Study of embedded prognostic strategies in wired networks based on temporal neural networks
Published : 8 February 2020
Whatever their fields of application, cables are very often victims of their operating environment. They often face aggressive conditions such as mechanical vibration, heat stress, moisture penetration, etc. These conditions favor the appearance of more or less serious defects ranging from a simple crack in the sheath to a cable break thus causing a malfunction of the system.
In this context, the CEA LIST studies methods of diagnosis and prognosis of defects in cable networks based on the reflectometry method. The idea is to inject a test signal into the cable. Whenever it encounters an impedance discontinuity (i.e. a fault), some of its energy is returned to the injection point. The processing of the reflected signal subsequently makes it possible to detect and locate this defect.
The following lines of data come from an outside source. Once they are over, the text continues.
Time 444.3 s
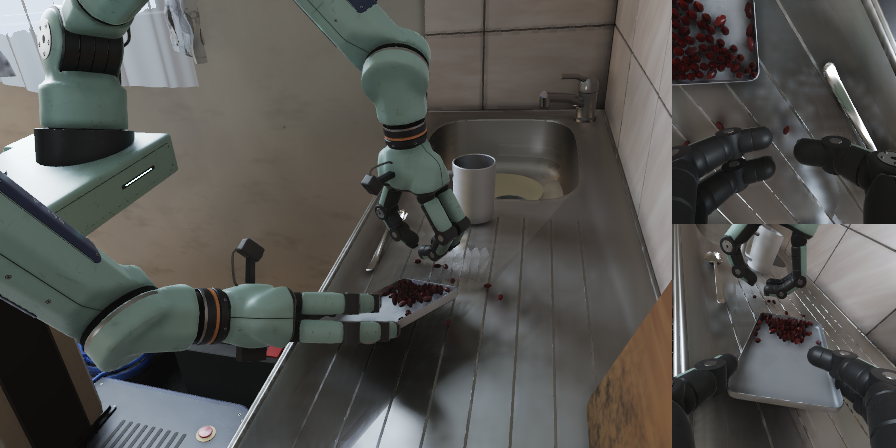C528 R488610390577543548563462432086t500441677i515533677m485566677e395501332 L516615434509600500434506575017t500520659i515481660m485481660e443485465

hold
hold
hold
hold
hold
Despite the maturity of the reflectometry to detect a defect in a cable, it does not allow to determine the causes of the appearance of an incipient defect (ie damage of the shielding, radius of curvature, pinching, etc.) nor to predict its evolution in the future. The work of this thesis aims at developing new prognostic strategies for defects in wired networks. For this, the application of Machine Learning methods such as Artificial Neural Networks (ANN) on data from reflectometry sensors is a promising solution to solve this problem. It is in this context that the works of this thesis are inscribed.